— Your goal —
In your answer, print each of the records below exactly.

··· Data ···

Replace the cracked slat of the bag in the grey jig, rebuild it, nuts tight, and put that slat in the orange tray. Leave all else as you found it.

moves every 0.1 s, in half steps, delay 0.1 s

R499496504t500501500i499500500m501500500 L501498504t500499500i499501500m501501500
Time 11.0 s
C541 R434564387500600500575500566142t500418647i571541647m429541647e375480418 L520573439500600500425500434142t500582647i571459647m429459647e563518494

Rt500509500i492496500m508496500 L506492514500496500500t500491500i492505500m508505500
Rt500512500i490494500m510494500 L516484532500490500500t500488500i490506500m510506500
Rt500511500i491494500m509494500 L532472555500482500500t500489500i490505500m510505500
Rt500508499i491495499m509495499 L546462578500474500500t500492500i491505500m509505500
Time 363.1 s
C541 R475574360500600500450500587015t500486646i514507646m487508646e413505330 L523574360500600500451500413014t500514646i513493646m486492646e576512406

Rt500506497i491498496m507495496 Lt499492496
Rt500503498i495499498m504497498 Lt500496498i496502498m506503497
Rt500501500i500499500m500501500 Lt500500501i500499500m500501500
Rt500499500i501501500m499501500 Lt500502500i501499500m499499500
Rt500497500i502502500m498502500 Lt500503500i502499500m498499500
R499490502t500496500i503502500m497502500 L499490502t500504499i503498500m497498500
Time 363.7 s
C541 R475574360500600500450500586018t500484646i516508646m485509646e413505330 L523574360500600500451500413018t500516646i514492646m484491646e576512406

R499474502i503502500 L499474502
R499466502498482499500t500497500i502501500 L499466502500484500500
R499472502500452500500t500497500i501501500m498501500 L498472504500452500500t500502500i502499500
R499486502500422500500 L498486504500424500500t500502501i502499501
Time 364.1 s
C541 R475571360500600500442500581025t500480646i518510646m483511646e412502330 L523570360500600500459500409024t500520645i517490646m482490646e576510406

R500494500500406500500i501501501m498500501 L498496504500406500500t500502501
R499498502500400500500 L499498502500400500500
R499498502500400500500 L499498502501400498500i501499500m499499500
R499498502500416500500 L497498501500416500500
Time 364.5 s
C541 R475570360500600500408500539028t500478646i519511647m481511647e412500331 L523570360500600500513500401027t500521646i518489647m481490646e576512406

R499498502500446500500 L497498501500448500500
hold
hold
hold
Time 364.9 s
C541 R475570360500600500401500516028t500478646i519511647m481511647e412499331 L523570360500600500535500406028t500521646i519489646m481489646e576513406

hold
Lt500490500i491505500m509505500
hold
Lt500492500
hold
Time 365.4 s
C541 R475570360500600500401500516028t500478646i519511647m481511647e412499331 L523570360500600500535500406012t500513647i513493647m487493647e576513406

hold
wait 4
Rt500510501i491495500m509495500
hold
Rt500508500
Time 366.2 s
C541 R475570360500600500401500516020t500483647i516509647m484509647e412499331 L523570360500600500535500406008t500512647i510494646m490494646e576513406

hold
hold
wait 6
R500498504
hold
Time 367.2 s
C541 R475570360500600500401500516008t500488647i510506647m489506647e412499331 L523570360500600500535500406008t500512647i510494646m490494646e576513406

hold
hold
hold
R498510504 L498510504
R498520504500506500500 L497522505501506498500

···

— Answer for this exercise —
Replace the cracked slat of the bag in the grey jig, rebuild it, nuts tight, and put that slat in the orange tray. Leave all else as you found it.

moves every 0.1 s, in half steps, delay 0.1 s

R499496504t500501500i499500500m501500500 L501498504t500499500i499501500m501501500
Time 11.0 s
C541 R434564387500600500575500566142t500418647i571541647m429541647e375480418 L520573439500600500425500434142t500582647i571459647m429459647e563518494

Rt500509500i492496500m508496500 L506492514500496500500t500491500i492505500m508505500
Rt500512500i490494500m510494500 L516484532500490500500t500488500i490506500m510506500
Rt500511500i491494500m509494500 L532472555500482500500t500489500i490505500m510505500
Rt500508499i491495499m509495499 L546462578500474500500t500492500i491505500m509505500
Time 363.1 s
C541 R475574360500600500450500587015t500486646i514507646m487508646e413505330 L523574360500600500451500413014t500514646i513493646m486492646e576512406

Rt500506497i491498496m507495496 Lt499492496
Rt500503498i495499498m504497498 Lt500496498i496502498m506503497
Rt500501500i500499500m500501500 Lt500500501i500499500m500501500
Rt500499500i501501500m499501500 Lt500502500i501499500m499499500
Rt500497500i502502500m498502500 Lt500503500i502499500m498499500
R499490502t500496500i503502500m497502500 L499490502t500504499i503498500m497498500
Time 363.7 s
C541 R475574360500600500450500586018t500484646i516508646m485509646e413505330 L523574360500600500451500413018t500516646i514492646m484491646e576512406

R499474502i503502500 L499474502
R499466502498482499500t500497500i502501500 L499466502500484500500
R499472502500452500500t500497500i501501500m498501500 L498472504500452500500t500502500i502499500
R499486502500422500500 L498486504500424500500t500502501i502499501
Time 364.1 s
C541 R475571360500600500442500581025t500480646i518510646m483511646e412502330 L523570360500600500459500409024t500520645i517490646m482490646e576510406

R500494500500406500500i501501501m498500501 L498496504500406500500t500502501
R499498502500400500500 L499498502500400500500
R499498502500400500500 L499498502501400498500i501499500m499499500
R499498502500416500500 L497498501500416500500
Time 364.5 s
C541 R475570360500600500408500539028t500478646i519511647m481511647e412500331 L523570360500600500513500401027t500521646i518489647m481490646e576512406

R499498502500446500500 L497498501500448500500
hold
hold
hold
Time 364.9 s
C541 R475570360500600500401500516028t500478646i519511647m481511647e412499331 L523570360500600500535500406028t500521646i519489646m481489646e576513406

hold
Lt500490500i491505500m509505500
hold
Lt500492500
hold
Time 365.4 s
C541 R475570360500600500401500516028t500478646i519511647m481511647e412499331 L523570360500600500535500406012t500513647i513493647m487493647e576513406

hold
wait 4
Rt500510501i491495500m509495500
hold
Rt500508500
Time 366.2 s
C541 R475570360500600500401500516020t500483647i516509647m484509647e412499331 L523570360500600500535500406008t500512647i510494646m490494646e576513406

hold
hold
wait 6
R500498504
hold
Time 367.2 s
C541 R475570360500600500401500516008t500488647i510506647m489506647e412499331 L523570360500600500535500406008t500512647i510494646m490494646e576513406

hold
hold
hold
R498510504 L498510504
R498520504500506500500 L497522505501506498500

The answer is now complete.